NOTA BENE Immagine all code examples below as written in some REPL where expected output is documented as a comment.
algebra is under development, but API should not change until version 1.0.
I am currently adding more tests and examples to achieve a stable version.
Many functionalities of previous versions are now in separated atomic packages:
With npm do
npm install algebra
With bower do
bower install algebra
or use a CDN adding this to your HTML page
<script src="https://cdn.rawgit.com/fibo/algebra/master/dist/algebra.js"></script>
This is a 60 seconds tutorial to get your hands dirty with algebra.
First of all, import algebra package.
var algebra = require('algebra')
All code in the examples below should be contained into a single file, like test/quickStart.js.
Use the Real numbers as scalars.
var R = algebra.Real
Every operator is implemented both as a static function and as an object method.
Static operators return raw data, while class methods return object instances.
Use static addition operator to add three numbers.
R.add(1, 2, 3) // 1 + 2 + 3 = 6
Create two real number objects: x = 2, y = -2
var x = new R(2)
var y = new R(-2)
The value r is the result of x multiplied by y.
// 2 * (-2) = -4
var r = x.mul(y)
r // Scalar { data: -4 }
// x and y are not changed
x.data // 2
y.data // -2
Raw numbers are coerced, operators can be chained when it makes sense.

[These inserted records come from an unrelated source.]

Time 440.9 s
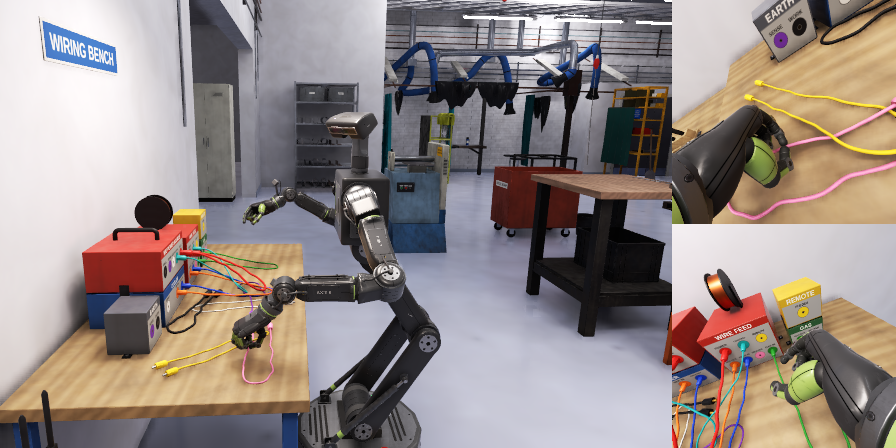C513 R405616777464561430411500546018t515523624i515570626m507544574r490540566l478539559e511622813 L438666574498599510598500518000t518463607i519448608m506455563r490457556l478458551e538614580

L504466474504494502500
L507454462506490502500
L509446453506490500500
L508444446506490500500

Of course you can reassign x, for example, x value will be 0.1: x -> x + 3 -> x * 2 -> x ^-1
// ((2 + 3) * 2)^(-1) = 0.1
x = x.add(3).mul(2).inv()
x // Scalar { data: 0.1 }
Comparison operators equal and notEqual are available, but they cannot be chained.
x.equal(0.1) // true
x.notEqual(Math.PI) // true
You can also play with Complexes.
var C = algebra.Complex
var z1 = new C([1, 2])
var z2 = new C([3, 4])
z1 = z1.mul(z2)
z1 // Scalar { data: [-5, 10] }
z1 = z1.conj().mul([2, 0])
z1.data // [-10, -20]
Create vector space of dimension 2 over Reals.
var R2 = algebra.VectorSpace(R)(2)
Create two vectors and add them.
var v1 = new R2([0, 1])
var v2 = new R2([1, -2])
// v1 -> v1 + v2 -> [0, 1] + [1, -2] = [1, -1]
v1 = v1.add(v2)
v1 // Vector { data: [1, -1] }
Create space of matrices 3 x 2 over Reals.
var R3x2 = algebra.MatrixSpace(R)(3, 2)
Create a matrix.
// | 1 1 |
// m1 = | 0 1 |
// | 1 0 |
//
var m1 = new R3x2([1, 1,
0, 1,
1, 0])
Multiply m1 by v1, the result is a vector v3 with dimension 3. In fact we are multiplying a 3 x 2 matrix by a 2 dimensional vector, but v1 is traited as a column vector so it is like a 2 x 1 matrix.
Then, following the row by column multiplication law we have
// 3 x 2 by 2 x 1 which gives a 3 x 1
// ↑ ↑
// +------+----→ by removing the middle indices.
//
// | 1 1 |
// v3 = m1 * v1 = | 0 1 | * [1 , -1] = [0, -1, 1]
// | 1 0 |
var v3 = m1.mul(v1)
v3.data // [0, -1, 1]
Let's try with two square matrices 2 x 2.
var R2x2 = algebra.MatrixSpace(R)(2, 2)
var m2 = new R2x2([1, 0,
0, 2])
var m3 = new R2x2([0, -1,
1, 0])
m2 = m2.mul(m3)
m2 // Matrix { data: [0, -1, 2, 0] }
Since m2 is a square matrix we can calculate its determinant.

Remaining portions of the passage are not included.